Larry Kreider, Cedars Chief Financial Officer, noted, The new construction commitments which we
have arranged, coupled with the refinancing activity we have completed to date, as well as other
existing resources we have on-hand, provide us with the capital to execute our announced
development and redevelopment plans. We believe our solid balance sheet and prudent approach, along
with the financial strength of our tenants, place the Company in a strong position in the current
economic environment.
Leasing Activity
In the first quarter of 2008, the Company signed 42 renewal leases aggregating approximately
188,000 sq. ft. with an average increase in base rents of 9.0%, and nine new leases aggregating
approximately 30,000 sq. ft. with an average base rent of $20.46 per sq. ft. At different
properties, the Company had 13 terminated leases aggregating approximately 122,000 sq. ft. with
average base rent of $5.50 per sq. ft.
First Quarter and Subsequent Acquisitions
On January 4, 2008, the Company purchased a 15.9 acre parcel of land in South Londonderry Township,
Pennsylvania, for the development of an approximate 85,000 sq. ft. supermarket-anchored shopping
center. The purchase price was approximately $3.3 million, including closing costs, and was funded
from the Companys secured revolving credit facility.

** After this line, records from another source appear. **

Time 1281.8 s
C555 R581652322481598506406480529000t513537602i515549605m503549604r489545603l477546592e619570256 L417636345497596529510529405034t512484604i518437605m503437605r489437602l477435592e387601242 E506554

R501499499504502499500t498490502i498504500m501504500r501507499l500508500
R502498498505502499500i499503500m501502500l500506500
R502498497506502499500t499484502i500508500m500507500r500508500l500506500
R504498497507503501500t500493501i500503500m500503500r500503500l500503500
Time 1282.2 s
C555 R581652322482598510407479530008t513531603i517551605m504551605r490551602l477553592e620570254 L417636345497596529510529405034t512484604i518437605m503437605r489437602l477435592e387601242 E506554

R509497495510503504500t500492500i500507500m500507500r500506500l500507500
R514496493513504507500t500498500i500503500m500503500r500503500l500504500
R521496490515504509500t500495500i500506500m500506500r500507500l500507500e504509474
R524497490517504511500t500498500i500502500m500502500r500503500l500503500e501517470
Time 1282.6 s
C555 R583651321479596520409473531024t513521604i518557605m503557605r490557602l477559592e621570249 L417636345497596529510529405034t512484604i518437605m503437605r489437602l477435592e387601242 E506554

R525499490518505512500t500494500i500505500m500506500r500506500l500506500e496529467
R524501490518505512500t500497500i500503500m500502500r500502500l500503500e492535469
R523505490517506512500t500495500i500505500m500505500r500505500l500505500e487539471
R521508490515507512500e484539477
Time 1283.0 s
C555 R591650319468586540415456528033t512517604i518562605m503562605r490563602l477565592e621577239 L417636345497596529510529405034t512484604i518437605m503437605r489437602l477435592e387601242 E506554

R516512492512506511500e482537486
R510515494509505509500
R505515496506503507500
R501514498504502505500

On February 15, 2008, the Company acquired Mason Discount Drug Mart Plaza in Mason, Ohio, an
approximate 53,000 sq. ft. convenience center, for a purchase price of approximately $6.5 million,
including closing costs. The acquisition cost was funded from the Companys secured revolving
credit facility. The Company expects to include this property in the new joint venture with
Homburg Invest Inc. discussed below.
On April 10, 2008, the Company acquired Stop & Shop Plaza in Bridgeport, Connecticut, an
approximate 55,000 sq. ft. property, for a purchase price of approximately $10.9 million, including
closing costs, financed by (1) the assumption of an existing $7.0 million first mortgage bearing
interest at 6.17% per annum and maturing in 2017, and (2) approximately $3.9 million from the
Companys secured revolving credit facility.
3
Joint Venture Activities
On January 3, 2008, the Company entered into a joint venture agreement for the redevelopment of its
351,000 sq. ft. shopping center in Bloomsburg, Pennsylvania, including adjacent land parcels
comprising an additional 48 acres. The required equity contribution from the Companys joint
venture partner was $4.0 million for a 25% interest in the property. The Company used the funds to
reduce the outstanding balance on its secured revolving credit facility.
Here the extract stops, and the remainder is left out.